Jetzt hatte ich zwei Todesfälle, über die ich schreiben konnte: der eine Mann bei eingeschaltetem Mikrofon während einer Rundfunksendung ermordet, der andere in einer dunklen Nacht in der Polizeizelle erhängt. Im Augenblick waren der Bankraub und Petur Kári Magnussen die Spur, die ich verfolgte, deshalb wollte ich mit dem Journalisten Christian Joensen sprechen.
Um halb elf Uhr abends an einem ganz gewöhnlichen Wochentag kann man keine großen Erlebnisse in einem Bierclub erwarten. Dementsprechend gab es auch nicht mehr als zehn, zwölf Gäste in der großen Bar. Ausschließlich Männer. Ganz hinten an der lederbezogenen Theke stand Christian und unterhielt sich mit dem Barkeeper.

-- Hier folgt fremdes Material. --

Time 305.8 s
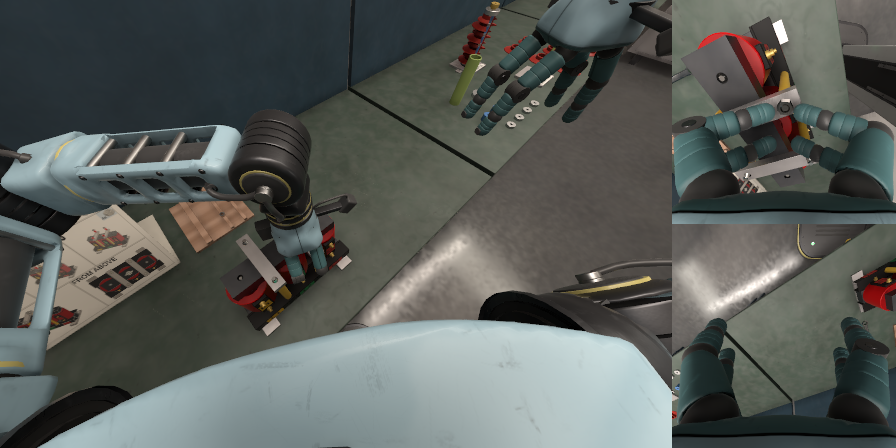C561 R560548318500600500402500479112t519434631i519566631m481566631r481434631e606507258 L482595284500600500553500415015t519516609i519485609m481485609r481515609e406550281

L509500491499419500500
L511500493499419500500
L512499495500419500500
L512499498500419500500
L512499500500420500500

Als ich näher kam, hörte ich, wie er mit reichlich belegter Stimme über den Verkehr in Tórshavn redete und darüber schimpfte, dass die Kommunalpolitiker keine Ahnung hatten, wie sie ihn lenken sollten, weil sie ausschließlich an sich dachten. Der ganze Verkehr in der Innenstadt sollte verboten werden. Ich bestellte mir ein Bier und einen doppelten Aalborg – seit vorgestern war ich fast abstinent gewesen – und Christian drehte mir sein Gesicht zu.
»Na, haben die Schlauen heute Ausgang?« Seine Augen waren halb geschlossen. Das schmale Gesicht mit dem scharfen Profil war blass und die Hand, die die Zigarette hielt, zitterte leicht.
»Das ist so ’ne Sache mit dem Schlausein. Ich weiß nicht, ob ich zu den Schlauen gehöre, aber unterwegs bin ich, ja.«
Meine Antwort war nicht viel besser als seine Frage, aber an diesem Abend hatte ich keine Lust, mich mit ihm anzulegen.
»Doch, du bist schlau, nein wirklich.« Er holte weit mit seiner Zigarettenhand aus. »Denkst du, ich wüsste nicht, wo du gewesen bist, nachdem Jákup und ich gegangen sind?«
»Schon möglich.«
»Und wie möglich das ist!« Letzteres rief er wütend aus und dann fing er an zu lachen. Er war betrunkener, als ich gedacht hatte, war jedoch ein erfahrener Experte darin, sich auf den Beinen zu halten und ein Blackout zu vermeiden.
»Du warst bei Karl, hast aber nur das mit dem Gürtel erfahren.«
»Was für ein Gürtel?«, fragte ich ganz unschuldig.
»Du brauchst nicht den Dummen zu spielen, wenn ich mit dir rede. So blau bin ich nun auch wieder nicht und ich weiß, was Karl dir erzählt hat. Komm, lass uns da rübergehen.«
Wir setzten uns an einen der leeren Tische. Christian zündete sich eine neue Zigarette an und trank von seinem Bier. Ich trank meinen Schnaps und wir schauten ein wenig in die Runde.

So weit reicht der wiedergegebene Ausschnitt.